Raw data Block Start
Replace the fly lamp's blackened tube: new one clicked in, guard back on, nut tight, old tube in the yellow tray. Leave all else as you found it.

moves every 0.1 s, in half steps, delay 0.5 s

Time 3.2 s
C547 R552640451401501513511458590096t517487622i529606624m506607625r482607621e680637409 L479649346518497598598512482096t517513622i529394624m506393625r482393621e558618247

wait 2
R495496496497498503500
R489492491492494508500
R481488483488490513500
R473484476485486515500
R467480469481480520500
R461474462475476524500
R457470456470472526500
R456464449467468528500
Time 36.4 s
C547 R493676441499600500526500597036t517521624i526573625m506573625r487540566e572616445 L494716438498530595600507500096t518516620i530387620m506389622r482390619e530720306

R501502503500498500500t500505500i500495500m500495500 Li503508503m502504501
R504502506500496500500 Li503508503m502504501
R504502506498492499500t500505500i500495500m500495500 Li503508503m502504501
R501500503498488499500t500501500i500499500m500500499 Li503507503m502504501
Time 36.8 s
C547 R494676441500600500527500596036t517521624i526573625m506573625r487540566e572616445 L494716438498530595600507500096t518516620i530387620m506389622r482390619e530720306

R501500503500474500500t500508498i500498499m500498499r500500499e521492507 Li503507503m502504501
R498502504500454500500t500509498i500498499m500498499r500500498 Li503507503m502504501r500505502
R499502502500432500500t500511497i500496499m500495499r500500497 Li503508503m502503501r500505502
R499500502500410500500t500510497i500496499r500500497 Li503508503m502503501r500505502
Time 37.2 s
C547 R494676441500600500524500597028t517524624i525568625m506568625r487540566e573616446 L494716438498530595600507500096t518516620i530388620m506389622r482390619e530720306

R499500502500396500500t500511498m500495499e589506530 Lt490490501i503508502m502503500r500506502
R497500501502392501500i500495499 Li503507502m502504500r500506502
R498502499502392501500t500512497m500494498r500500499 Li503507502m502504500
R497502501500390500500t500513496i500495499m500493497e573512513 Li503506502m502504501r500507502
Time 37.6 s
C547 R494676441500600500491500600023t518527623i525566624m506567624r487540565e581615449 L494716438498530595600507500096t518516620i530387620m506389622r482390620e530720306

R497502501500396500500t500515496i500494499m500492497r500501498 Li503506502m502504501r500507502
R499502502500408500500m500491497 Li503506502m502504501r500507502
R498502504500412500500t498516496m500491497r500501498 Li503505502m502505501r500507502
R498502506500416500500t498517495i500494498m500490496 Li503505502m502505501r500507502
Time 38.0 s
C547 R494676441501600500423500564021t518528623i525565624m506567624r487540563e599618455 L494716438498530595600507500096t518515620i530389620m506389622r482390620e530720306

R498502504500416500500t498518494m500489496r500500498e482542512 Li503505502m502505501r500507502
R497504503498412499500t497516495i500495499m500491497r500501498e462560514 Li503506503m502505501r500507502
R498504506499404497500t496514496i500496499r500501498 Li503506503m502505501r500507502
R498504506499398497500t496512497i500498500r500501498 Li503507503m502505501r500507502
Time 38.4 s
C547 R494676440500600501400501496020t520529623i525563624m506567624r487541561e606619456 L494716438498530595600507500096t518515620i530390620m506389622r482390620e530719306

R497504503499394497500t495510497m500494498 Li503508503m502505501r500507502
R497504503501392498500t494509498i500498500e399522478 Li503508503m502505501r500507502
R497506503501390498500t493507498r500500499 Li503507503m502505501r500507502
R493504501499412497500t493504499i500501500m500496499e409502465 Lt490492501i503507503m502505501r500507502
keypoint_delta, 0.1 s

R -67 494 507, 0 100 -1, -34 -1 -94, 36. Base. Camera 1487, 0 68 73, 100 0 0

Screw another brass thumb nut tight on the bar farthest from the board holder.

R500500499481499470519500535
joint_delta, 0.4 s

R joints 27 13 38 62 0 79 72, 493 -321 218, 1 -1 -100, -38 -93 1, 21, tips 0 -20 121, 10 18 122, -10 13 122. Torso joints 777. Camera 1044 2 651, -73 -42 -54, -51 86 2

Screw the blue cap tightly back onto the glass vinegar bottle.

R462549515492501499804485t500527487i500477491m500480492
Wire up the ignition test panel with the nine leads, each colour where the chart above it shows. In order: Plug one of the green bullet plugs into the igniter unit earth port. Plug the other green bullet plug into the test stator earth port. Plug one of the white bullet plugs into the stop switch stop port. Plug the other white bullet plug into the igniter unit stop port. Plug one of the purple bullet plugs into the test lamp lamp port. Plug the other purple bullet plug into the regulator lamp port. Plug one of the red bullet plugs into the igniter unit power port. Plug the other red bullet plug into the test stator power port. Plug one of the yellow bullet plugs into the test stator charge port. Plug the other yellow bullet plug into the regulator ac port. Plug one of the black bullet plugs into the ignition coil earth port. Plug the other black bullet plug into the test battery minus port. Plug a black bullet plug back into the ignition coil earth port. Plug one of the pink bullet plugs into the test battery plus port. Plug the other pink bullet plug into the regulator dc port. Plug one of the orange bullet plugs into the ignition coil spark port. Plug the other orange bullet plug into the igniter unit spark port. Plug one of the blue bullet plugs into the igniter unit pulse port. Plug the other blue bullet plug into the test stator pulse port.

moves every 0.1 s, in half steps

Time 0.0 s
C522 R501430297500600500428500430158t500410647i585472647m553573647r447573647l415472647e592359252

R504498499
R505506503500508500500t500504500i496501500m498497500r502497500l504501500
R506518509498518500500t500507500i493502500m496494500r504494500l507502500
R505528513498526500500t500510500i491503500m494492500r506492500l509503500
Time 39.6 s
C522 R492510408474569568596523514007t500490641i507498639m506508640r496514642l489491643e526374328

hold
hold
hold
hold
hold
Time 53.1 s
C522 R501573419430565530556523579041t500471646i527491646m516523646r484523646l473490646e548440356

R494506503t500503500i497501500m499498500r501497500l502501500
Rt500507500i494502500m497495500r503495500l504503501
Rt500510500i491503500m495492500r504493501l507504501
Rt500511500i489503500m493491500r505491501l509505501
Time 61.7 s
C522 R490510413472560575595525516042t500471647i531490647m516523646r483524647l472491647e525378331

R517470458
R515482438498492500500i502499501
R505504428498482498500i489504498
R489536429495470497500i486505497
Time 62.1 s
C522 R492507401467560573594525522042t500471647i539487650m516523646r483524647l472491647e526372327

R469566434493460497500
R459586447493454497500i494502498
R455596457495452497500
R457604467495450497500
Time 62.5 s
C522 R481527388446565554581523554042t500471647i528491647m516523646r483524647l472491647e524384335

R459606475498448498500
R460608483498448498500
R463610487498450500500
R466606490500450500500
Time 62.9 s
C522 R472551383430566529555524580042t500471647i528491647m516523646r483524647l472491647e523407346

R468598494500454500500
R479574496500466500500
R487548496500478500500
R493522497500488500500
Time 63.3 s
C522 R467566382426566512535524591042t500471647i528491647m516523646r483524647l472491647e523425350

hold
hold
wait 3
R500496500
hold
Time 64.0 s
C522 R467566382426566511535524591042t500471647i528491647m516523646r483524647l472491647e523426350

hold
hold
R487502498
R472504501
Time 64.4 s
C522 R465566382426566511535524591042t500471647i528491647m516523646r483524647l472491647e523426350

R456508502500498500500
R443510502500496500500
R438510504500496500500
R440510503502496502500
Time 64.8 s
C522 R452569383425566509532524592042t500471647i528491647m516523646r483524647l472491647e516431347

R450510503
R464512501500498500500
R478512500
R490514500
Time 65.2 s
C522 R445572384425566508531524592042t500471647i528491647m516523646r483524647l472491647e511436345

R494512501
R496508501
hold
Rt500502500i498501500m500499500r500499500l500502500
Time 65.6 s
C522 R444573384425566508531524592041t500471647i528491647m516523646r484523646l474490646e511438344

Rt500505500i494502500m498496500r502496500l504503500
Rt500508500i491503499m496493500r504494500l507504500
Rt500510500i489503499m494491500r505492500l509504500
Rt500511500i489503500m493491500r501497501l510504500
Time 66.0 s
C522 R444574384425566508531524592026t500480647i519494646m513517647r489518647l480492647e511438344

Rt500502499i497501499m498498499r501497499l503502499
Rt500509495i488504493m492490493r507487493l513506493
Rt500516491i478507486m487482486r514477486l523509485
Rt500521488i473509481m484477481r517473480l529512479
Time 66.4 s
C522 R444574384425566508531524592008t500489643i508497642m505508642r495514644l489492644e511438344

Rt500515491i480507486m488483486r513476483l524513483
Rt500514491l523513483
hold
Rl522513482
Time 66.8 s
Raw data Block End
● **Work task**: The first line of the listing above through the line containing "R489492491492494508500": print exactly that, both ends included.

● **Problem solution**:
Replace the fly lamp's blackened tube: new one clicked in, guard back on, nut tight, old tube in the yellow tray. Leave all else as you found it.

moves every 0.1 s, in half steps, delay 0.5 s

Time 3.2 s
C547 R552640451401501513511458590096t517487622i529606624m506607625r482607621e680637409 L479649346518497598598512482096t517513622i529394624m506393625r482393621e558618247

wait 2
R495496496497498503500
R489492491492494508500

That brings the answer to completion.